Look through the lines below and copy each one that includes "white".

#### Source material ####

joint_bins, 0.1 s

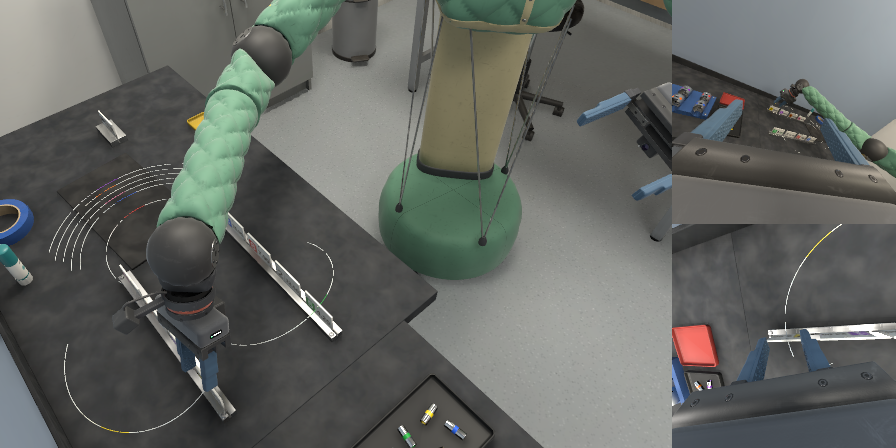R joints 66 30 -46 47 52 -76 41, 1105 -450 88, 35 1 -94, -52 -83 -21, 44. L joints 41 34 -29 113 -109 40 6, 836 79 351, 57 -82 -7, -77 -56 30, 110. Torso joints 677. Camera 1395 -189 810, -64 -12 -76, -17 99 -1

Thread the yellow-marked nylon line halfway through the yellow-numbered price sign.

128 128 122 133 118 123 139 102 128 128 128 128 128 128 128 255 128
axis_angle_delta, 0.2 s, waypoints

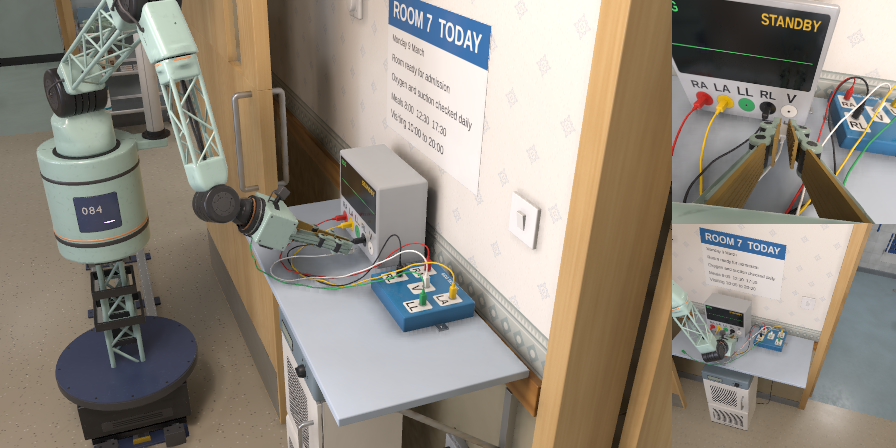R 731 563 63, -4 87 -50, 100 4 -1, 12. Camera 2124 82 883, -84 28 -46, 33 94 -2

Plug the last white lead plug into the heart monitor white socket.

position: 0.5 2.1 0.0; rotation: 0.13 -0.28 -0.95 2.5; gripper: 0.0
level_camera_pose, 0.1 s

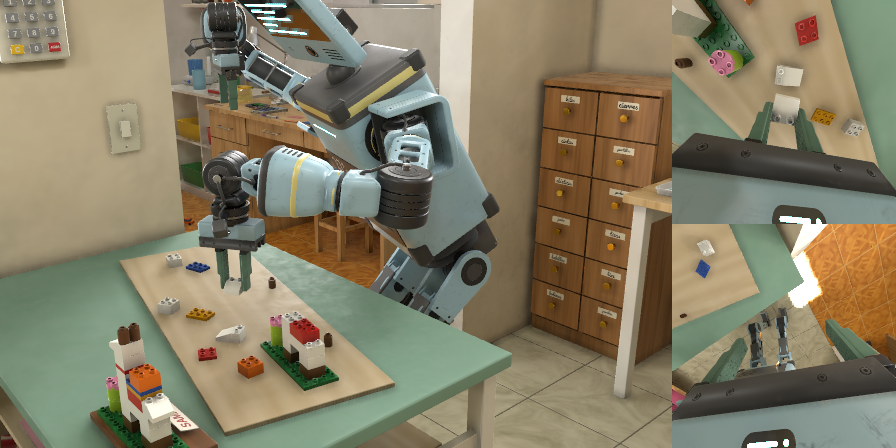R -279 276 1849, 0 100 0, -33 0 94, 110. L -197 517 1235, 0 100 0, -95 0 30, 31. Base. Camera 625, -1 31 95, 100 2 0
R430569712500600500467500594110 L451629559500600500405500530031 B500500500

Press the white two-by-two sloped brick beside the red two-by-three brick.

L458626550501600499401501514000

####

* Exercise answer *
Plug the last white lead plug into the heart monitor white socket.
Press the white two-by-two sloped brick beside the red two-by-three brick.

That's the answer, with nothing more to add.